I'm still here. Waiting for you....
“Hmmm, sama aja, sih. Nggak banyak yang berubah,” balas Nessa. Dan Haris hanya menjawabnya dengan sebuah 'oh' panjang.
“Ris, aku masih—”
“KAK HARISS!!“
Sebuah seruan memanggil nama Haris dengan riang itu membuat ucapan Vanessa terputus. Baik gadis itu dan Haris sama-sama menoleh ke arah sumber suara. Tertangkap jelas oleh kedua mata Nessa bahwa Haris melambai dengan semangat pada gadis dengan setelan kaus putih bergambar beruang dengan celana berwarna sage green itu.
“Nes, nanti lagi ya ngobrolnya. Cewek gue udah dateng,” ucap Haris. Gestur tubuhnya resmi berubah. Sebelumnya Haris sangat-sangat tenang, namun kini pria itu terlihat seperti sedang kebelet pipis, tak tahan ingin buru-buru lari. Maka Nessa tak punya pilihan lain selain mengangguk, melepaskannya.
“Bye, Nes!”
“Anggi!!!! Kangen banget!” Persetan dengan pandangan orang-orang, Haris berlari secepat kilat menghampiri Gia yang berlari-lari kecil menghampirinya. Haris tidak membual saat mengatakan bahwa ia merindukan Gia. Sebab sudah menjadi kebiasaannya ketika sedang mengurus event OSIS, pemuda itu pasti tidak akan sempat bertemu dan mengabari Gia. Dan itu terjadi selama beberapa bulan ini.
Vanessa menyaksikan semuanya dengan jelas. Rupanya Haris yang dulu sudah benar-benar hilang. Tergantikan dengan Haris yang selalu bersemangat, ceria, berwibawa, dan selalu mengarungi dunia dengan hatinya yang terbuka—pada orang lain.

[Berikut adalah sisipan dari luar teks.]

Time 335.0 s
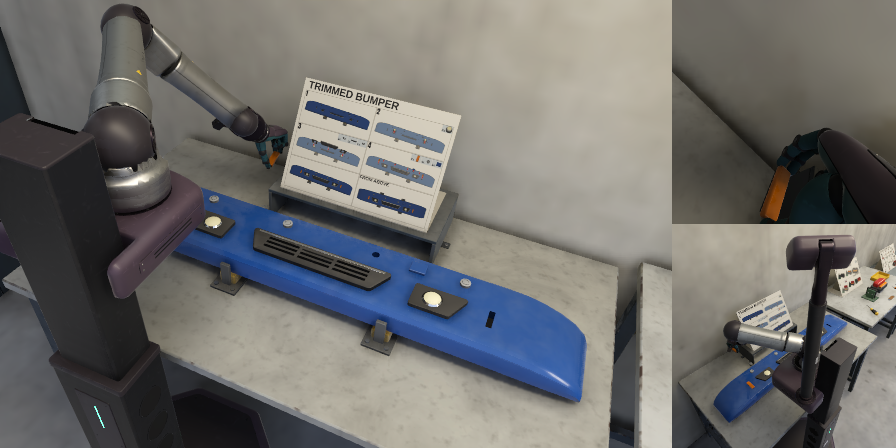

Nessa mengerjapkan mata ketika merasakan air mata mulai menggenang di pelupuknya. Bagaimana tidak? Hatinya remuk, melihat ada seseorang lain yang mendapatkan sesuatu yang selalu ia dambakan sejak dulu. Lambaian tangan Haris, tatapan penuh cinta dari Haris, ungkapan-ungkapan rindu dari Haris, juga pelukan hangat dan puk-puk di kepala dari Haris.

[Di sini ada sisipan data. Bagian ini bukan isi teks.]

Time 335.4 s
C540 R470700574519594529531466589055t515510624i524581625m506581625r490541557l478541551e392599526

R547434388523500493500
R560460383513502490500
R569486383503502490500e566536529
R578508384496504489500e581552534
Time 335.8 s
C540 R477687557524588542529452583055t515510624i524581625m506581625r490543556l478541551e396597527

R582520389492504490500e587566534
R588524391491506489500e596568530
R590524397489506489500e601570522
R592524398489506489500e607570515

“Jangan nangis, Nessa. Orang kayak Haris nggak pantes kamu tangisin.”
Yang bisa Vanessa lakukan hanyalah terus memberi sugesti pada dirinya sendiri. Bahwa Haris tidak pantas ia tangisi, bahwa dirinya lengkap tanpa Haris, dan dirinya bisa melanjutkan hidup tanpa Haris.
“Kamu kenapa nggak makan dulu, sih, Gi?“
“Nggak mauu, nanti kelamaan, Kakk!“
“Astagaa, ya udah ayo makan dulu. Aku temenin!“
Samar-samar Nessa mendengar percakapan Haris dengan kekasihnya. Kalau Nessa tidak salah salah dengar, namanya Anggi. Siapapun itu, Nessa tahu pasti bahwa Anggi adalah seseorang yang tak akan pernah bisa ia kalahkan. Sebab usaha sekeras apapun rasanya tak akan pernah mengalahkan orang yang tepat di waktu yang tepat.
Nessa masih memandangi Haris dan Anggi yang menjauh. Serta bagaimana tangan keduanya bertautan, bagaimana Haris menukar posisi berjalan agar Anggi tetap aman, bagaimana Haris menjahili pujaan hatinya dengan mencengkram kepalanya gemas dengan satu tangan—Vanessa mengerti sekarang. Haris jelas menemukan peran yang harus ia isi dalam hidup Anggi. Peran yang Haris bilang, tak akan pernah ia temukan dalam hidup Vanessa.
Mungkin Haris benar, Vanessa harusnya meninggalkan Haris sejak lulus SMP. Sebab pemuda itu pun benar-benar melakukannya. Hari ini Vanessa resmi menyerah. Ia benar-benar bertekad untuk meninggalkan Haris di tempatnya berdiri, dan tak lagi membawa memori perihal pemuda itu di dalam hati dan pikirannya.
Pun, Nessa mengucapkan selamat pada seseorang yang berhasil memenangkan hati Haris— . . . . . . . —yang tak akan pernah menjadi miliknya. Sampai kapanpun.